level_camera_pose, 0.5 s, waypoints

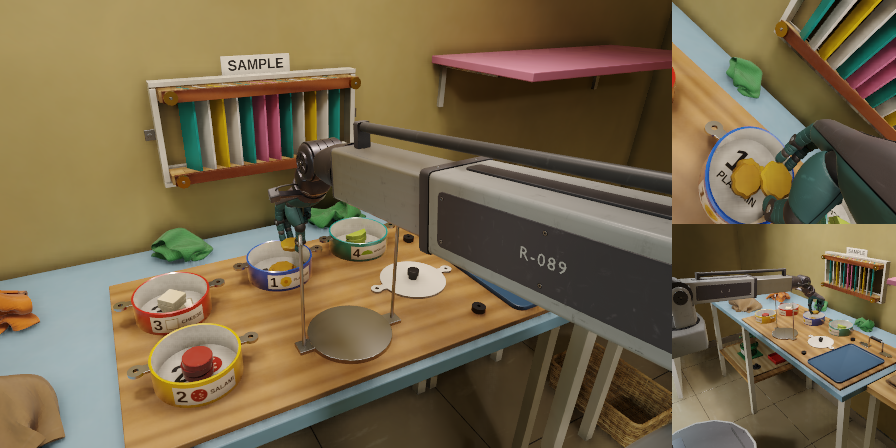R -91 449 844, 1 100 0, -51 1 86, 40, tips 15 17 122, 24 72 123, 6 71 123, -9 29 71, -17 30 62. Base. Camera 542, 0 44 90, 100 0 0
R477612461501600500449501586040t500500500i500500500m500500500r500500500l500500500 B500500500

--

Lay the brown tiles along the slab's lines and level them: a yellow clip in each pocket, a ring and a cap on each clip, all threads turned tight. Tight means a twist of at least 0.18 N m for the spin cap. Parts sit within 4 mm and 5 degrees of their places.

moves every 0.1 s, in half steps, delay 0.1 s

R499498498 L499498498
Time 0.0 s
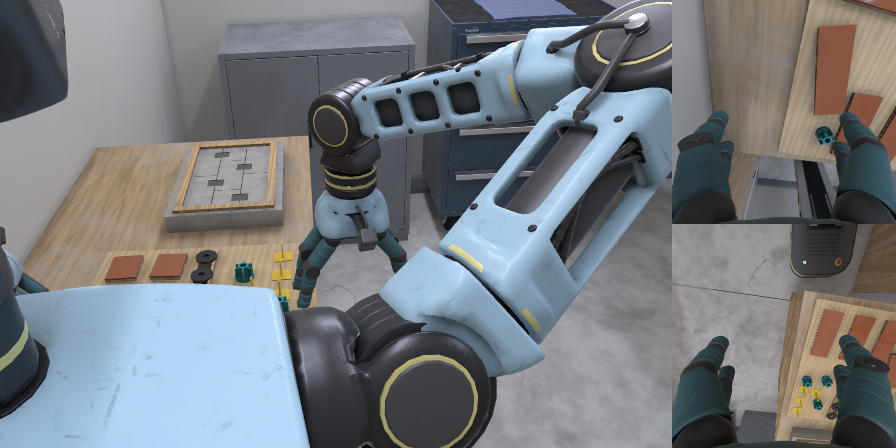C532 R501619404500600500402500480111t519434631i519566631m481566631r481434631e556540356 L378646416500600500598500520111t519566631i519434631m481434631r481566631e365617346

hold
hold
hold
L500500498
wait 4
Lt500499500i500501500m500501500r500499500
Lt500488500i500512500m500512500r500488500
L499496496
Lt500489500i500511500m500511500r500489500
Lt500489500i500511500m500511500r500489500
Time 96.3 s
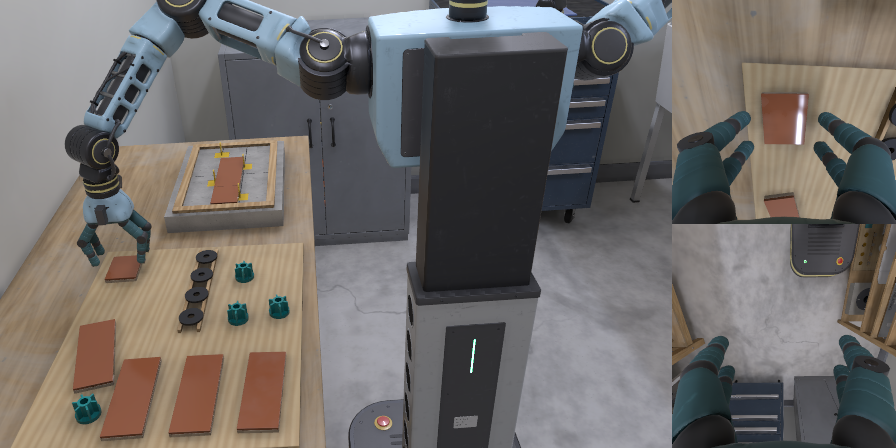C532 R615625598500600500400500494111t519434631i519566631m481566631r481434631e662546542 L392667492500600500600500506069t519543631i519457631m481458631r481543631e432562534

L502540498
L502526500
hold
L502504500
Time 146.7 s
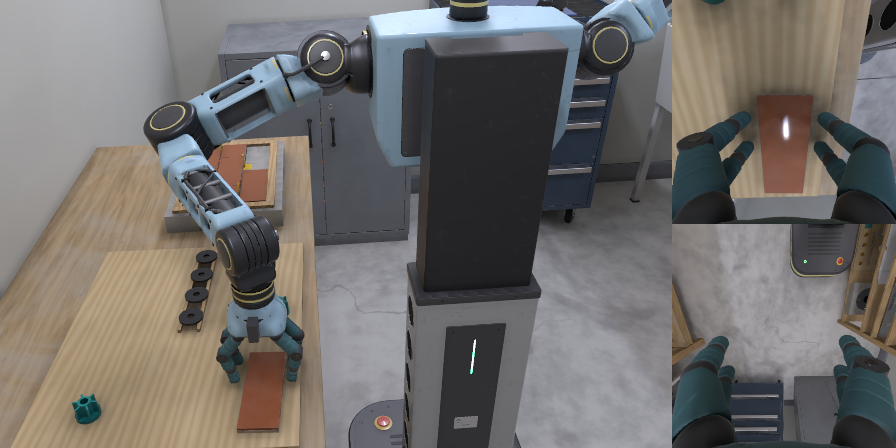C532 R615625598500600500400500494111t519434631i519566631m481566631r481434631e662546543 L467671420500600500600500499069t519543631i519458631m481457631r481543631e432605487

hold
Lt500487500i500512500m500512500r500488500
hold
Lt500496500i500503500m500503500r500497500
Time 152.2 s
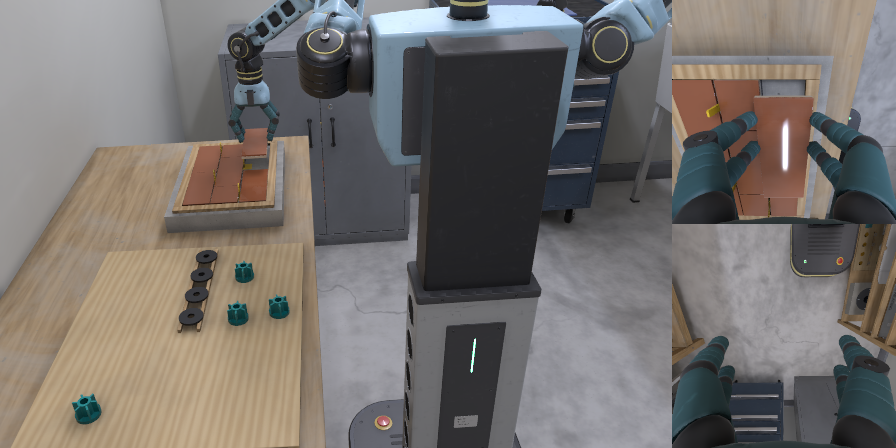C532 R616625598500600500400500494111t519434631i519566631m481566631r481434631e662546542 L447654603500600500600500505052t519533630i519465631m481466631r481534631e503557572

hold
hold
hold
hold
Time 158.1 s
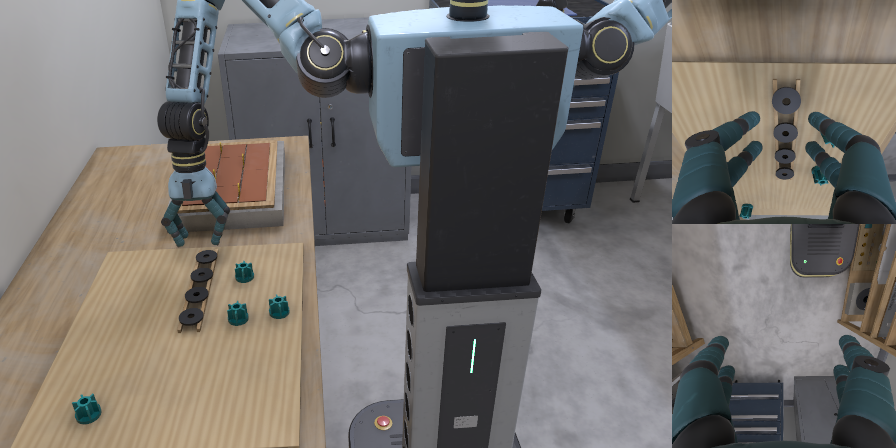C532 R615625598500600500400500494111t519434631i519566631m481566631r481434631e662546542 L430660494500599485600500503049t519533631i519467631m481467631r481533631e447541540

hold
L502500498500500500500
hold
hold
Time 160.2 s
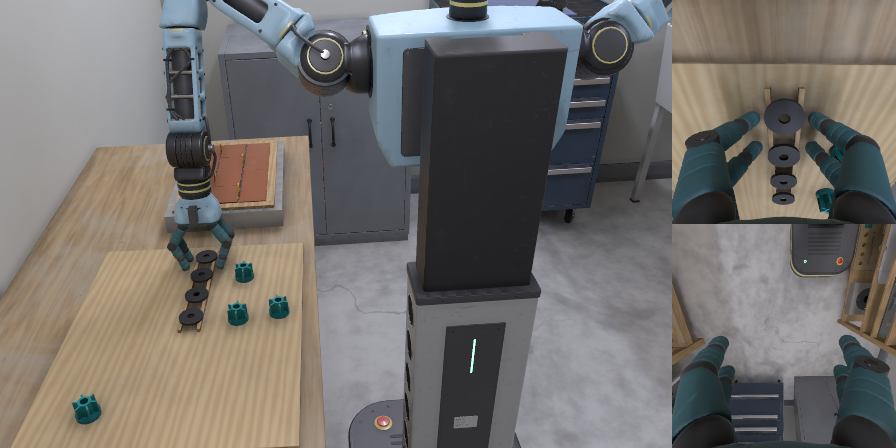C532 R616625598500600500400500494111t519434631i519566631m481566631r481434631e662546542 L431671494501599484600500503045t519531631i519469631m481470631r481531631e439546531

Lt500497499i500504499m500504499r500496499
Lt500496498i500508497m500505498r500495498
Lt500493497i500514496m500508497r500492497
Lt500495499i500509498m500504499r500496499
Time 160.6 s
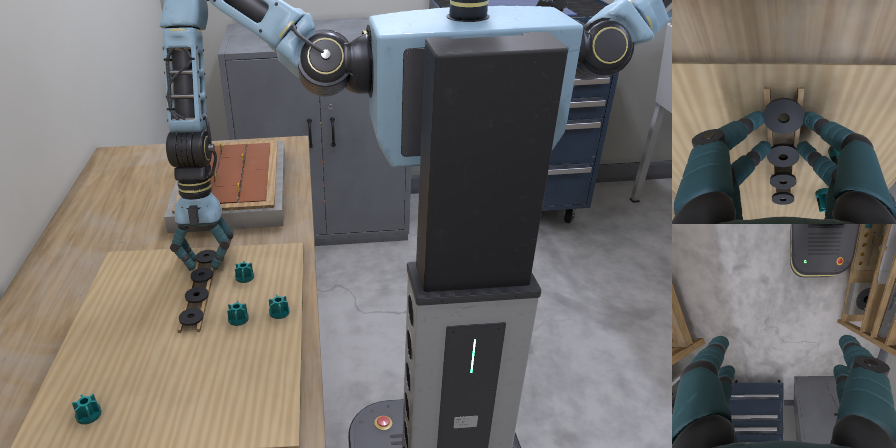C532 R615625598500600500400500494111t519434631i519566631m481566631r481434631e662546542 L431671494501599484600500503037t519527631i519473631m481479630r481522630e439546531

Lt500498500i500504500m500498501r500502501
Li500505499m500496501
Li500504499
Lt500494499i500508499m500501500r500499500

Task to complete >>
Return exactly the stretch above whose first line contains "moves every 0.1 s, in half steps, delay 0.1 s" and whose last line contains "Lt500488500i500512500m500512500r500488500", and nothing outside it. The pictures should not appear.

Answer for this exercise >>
moves every 0.1 s, in half steps, delay 0.1 s

R499498498 L499498498
Time 0.0 s
C532 R501619404500600500402500480111t519434631i519566631m481566631r481434631e556540356 L378646416500600500598500520111t519566631i519434631m481434631r481566631e365617346

hold
hold
hold
L500500498
wait 4
Lt500499500i500501500m500501500r500499500
Lt500488500i500512500m500512500r500488500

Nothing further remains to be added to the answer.